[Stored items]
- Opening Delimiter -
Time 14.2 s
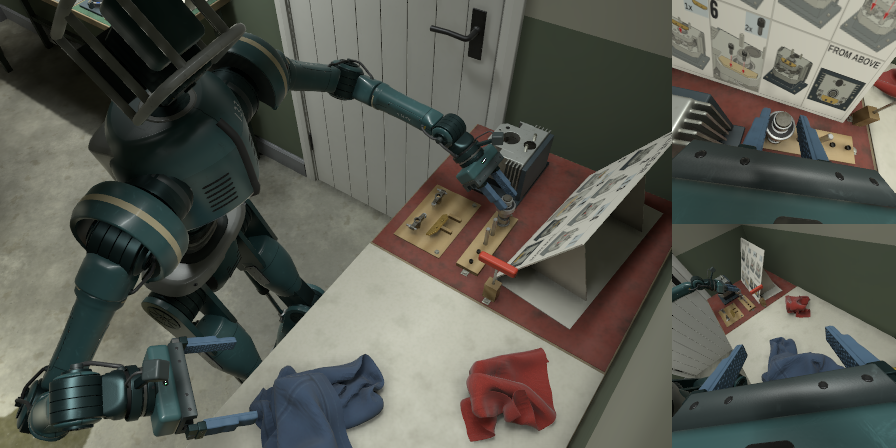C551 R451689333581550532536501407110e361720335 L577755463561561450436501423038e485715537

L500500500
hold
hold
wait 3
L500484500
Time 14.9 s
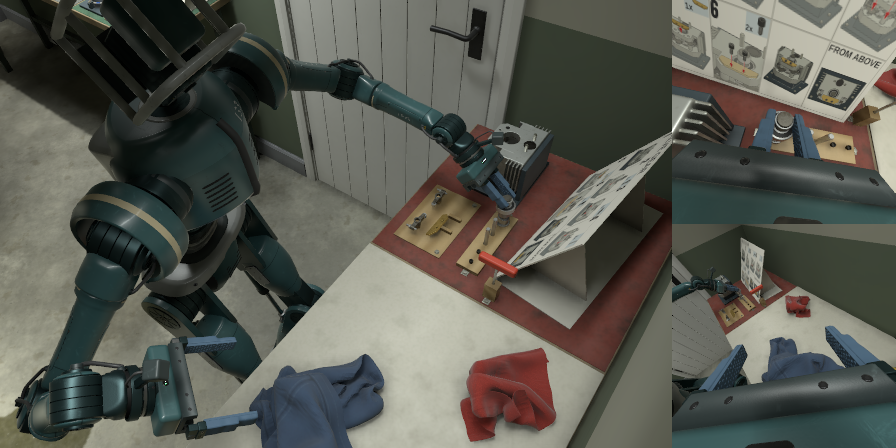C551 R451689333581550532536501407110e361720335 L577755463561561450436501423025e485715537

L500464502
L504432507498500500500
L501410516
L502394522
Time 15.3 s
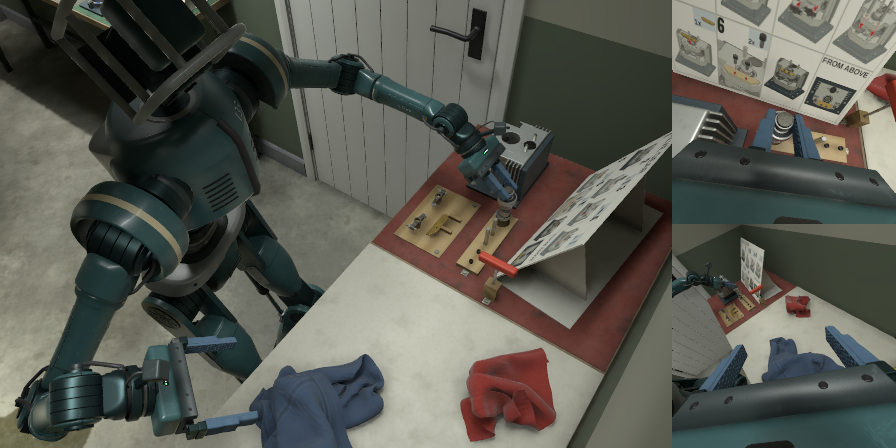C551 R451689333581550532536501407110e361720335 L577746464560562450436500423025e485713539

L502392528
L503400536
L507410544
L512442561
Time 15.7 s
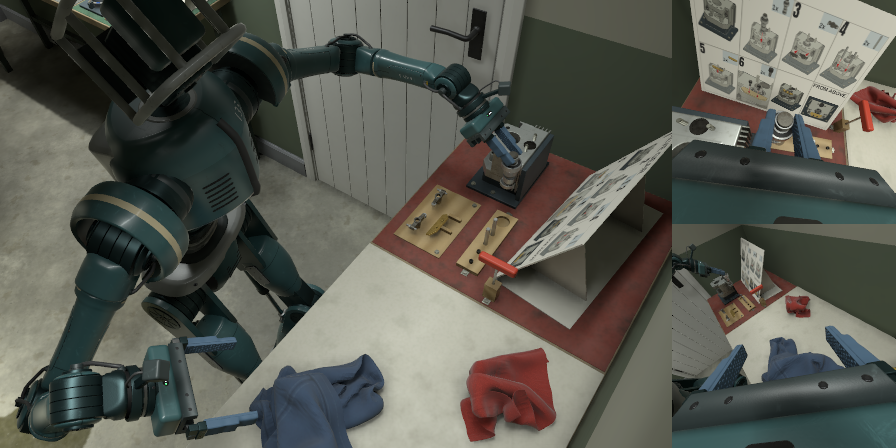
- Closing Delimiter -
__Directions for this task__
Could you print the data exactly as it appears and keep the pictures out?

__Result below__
Time 14.2 s
C551 R451689333581550532536501407110e361720335 L577755463561561450436501423038e485715537

L500500500
hold
hold
wait 3
L500484500
Time 14.9 s
C551 R451689333581550532536501407110e361720335 L577755463561561450436501423025e485715537

L500464502
L504432507498500500500
L501410516
L502394522
Time 15.3 s
C551 R451689333581550532536501407110e361720335 L577746464560562450436500423025e485713539

L502392528
L503400536
L507410544
L512442561
Time 15.7 s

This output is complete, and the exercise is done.